Babanın bu bencil tavrına ve aile reisi acındırmalarına dayanamayıp yer yer yumuşayan oğullara rağmen Leyla tavrını değiştirmemiş ve bu duruma el koymuştur. Ailesini ve tüm erk zihniyetine karşı babayı ezerek geçmiş, anneyle de herhangi bir özdeşim kurmayıp ailenin kutsallığına darbe indirmiştir. Ailesini akılcı yöntemle kurtarmak umuduyla ilk ve son terk eden Leyla'dır. Babasının yanağında patlattığı tokat, ataerkil saiklerde kabul edilen yüce baba mitine atılmıştır.
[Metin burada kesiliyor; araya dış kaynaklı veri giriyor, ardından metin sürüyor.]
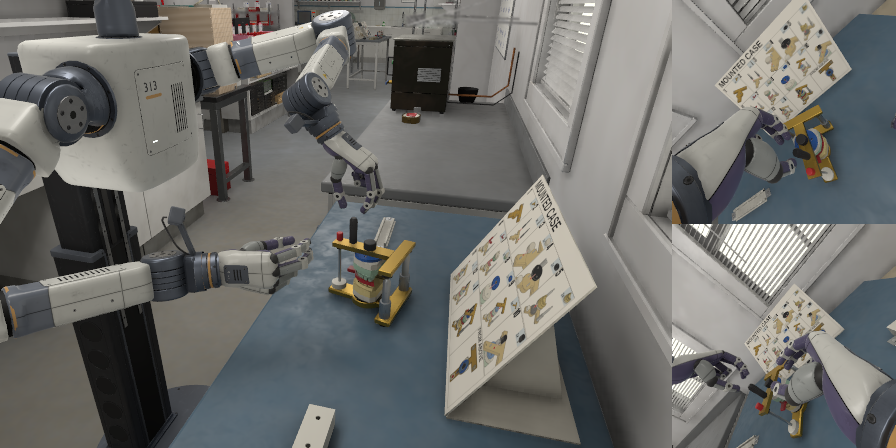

Bu tokat sonrası hayatı boyunca mutluluğu saygınlıkta arayan aradıkça saygınlığını yitiren babaya istemsiz bir merhamet duygusu geliştiririz. Çünkü bu tokat içimizdeki baba kutsalına dokunmuştur. Çizgimizde aile her türlü ihmallerine rağmen kabul edilip baş üstünde taşınandır. Ortadoğu’da aile dinamiği kolun kırılıp yen içinde kalmasıdır. Tüm çocukluk travmalarımıza rağmen anne ve babayı sevmek mecburiyetindeyizdir ama böyle olmadığını en azından bu film de Leyla dik durarak, kurtuluş yolunu gösteren bir lider gibi ispatlamış oluyor.
Liderimiz her türlü baskıya ve kadına dayatılan toplumsal rollere rağmen dört oğula göre daha erkeksi ve maskülen davranan taraftır. Bunu başarırken kendi kadınlığından, evlenme ve hayat kurma arzusundan bile vazgeçmiş, genelde kadına ait olarak düşündüğümüz şefkat, incelik, duygusallık gibi stereotiplerden uzaklaşmıştır. Kendi kadınlığına dahi uzak kalan bu kadının yegane amacı aileyi kurtarmaktır. Bu şekilde anne babanın yapamadığını yapmayı hedefler. Onların kuramadığını düşündüğü aile otoritesini sağlamaya çalışırken kendinden de vazgeçmiştir. Bir aile içi tartışmada Ali Rıza'nın sevdiği kızla evlenmediği için mutsuz oluşuyla, aynı şekilde diğer kardeşlerin işsiz ve geleceksiz kalışıyla suçladığı aileye kendi hayatıyla ilgili bir suç isnadında bulunmamasından anlarız bu durumu.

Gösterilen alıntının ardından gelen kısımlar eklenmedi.